I’ve been analyzing this a bit with custom debug build of clang and while I don’t have any conclusive results, I see one problem at least, I think.

cindex38.py has a class like that:

class File(ClangObject):
    """
    The File class represents a particular source file that is part of a
    translation unit.
    """

    @property
    def name(self):
        """Return the complete file and path name of the file."""
        return conf.lib.clang_getCString(conf.lib.clang_getFileName(self)).decode('utf-8')

    def __str__(self):
        return self.name

    def __repr__(self):
        return "<File: %s>" % (self.name)

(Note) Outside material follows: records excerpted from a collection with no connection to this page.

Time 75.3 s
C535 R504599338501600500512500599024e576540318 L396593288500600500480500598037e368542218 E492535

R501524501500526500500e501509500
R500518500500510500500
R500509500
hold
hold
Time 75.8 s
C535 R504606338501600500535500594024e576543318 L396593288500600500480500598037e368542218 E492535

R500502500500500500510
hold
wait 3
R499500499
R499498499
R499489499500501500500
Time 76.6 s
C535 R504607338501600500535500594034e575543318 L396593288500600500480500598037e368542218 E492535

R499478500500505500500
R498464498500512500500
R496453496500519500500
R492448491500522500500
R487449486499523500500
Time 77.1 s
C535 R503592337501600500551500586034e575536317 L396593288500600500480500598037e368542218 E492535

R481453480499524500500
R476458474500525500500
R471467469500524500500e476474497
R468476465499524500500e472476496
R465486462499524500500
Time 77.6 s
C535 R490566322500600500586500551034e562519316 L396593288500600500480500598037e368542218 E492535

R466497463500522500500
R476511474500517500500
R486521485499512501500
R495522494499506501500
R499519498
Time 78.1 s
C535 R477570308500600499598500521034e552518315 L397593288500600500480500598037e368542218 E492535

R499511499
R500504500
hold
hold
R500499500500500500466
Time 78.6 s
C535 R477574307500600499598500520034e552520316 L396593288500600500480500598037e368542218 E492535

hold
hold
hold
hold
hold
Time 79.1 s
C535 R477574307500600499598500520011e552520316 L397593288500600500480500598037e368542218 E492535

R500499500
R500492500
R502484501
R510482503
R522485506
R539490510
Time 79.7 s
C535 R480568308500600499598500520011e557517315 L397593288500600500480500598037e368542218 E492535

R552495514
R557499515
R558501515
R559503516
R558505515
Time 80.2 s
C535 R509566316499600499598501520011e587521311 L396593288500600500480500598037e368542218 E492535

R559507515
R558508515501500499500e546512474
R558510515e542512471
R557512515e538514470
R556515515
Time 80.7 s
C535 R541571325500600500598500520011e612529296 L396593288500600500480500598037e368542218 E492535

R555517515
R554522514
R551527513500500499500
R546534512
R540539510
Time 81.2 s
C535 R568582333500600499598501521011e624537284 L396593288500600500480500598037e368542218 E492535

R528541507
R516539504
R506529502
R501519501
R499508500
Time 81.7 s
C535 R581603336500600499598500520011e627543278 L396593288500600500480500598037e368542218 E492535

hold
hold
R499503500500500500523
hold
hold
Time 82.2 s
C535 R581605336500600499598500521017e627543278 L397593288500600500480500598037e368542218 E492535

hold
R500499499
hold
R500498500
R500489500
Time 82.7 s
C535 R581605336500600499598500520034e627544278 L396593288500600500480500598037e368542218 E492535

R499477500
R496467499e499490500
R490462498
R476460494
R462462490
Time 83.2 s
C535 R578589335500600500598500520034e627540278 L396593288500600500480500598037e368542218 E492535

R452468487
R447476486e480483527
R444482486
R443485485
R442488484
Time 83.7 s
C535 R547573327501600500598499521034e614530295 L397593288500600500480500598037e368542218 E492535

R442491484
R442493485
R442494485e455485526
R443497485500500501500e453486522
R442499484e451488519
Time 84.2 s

Now, getting the name property of the File instance, passes self to clang API. It seems like in Sublime’s Python this triggers __repr__ on the instance, which accesses self.name again, causing infinite loop and stack overflow.
That must happen inside Ctypes as I can’t see that loop happening when adding print’s in the __repr__. But it works if I don’t use self.name in __repr__.

conf.lib.clang_getFileName() implementation in libclang.dll is never called in this case so the infinite loop must trigger before that libclang API is invoked.

I could probably tell much more if I would have sublime’s python3.dll debug build with symbols, but it’s probably not an option. I also have custom standalone build of python3 so I could compare code paths easily then.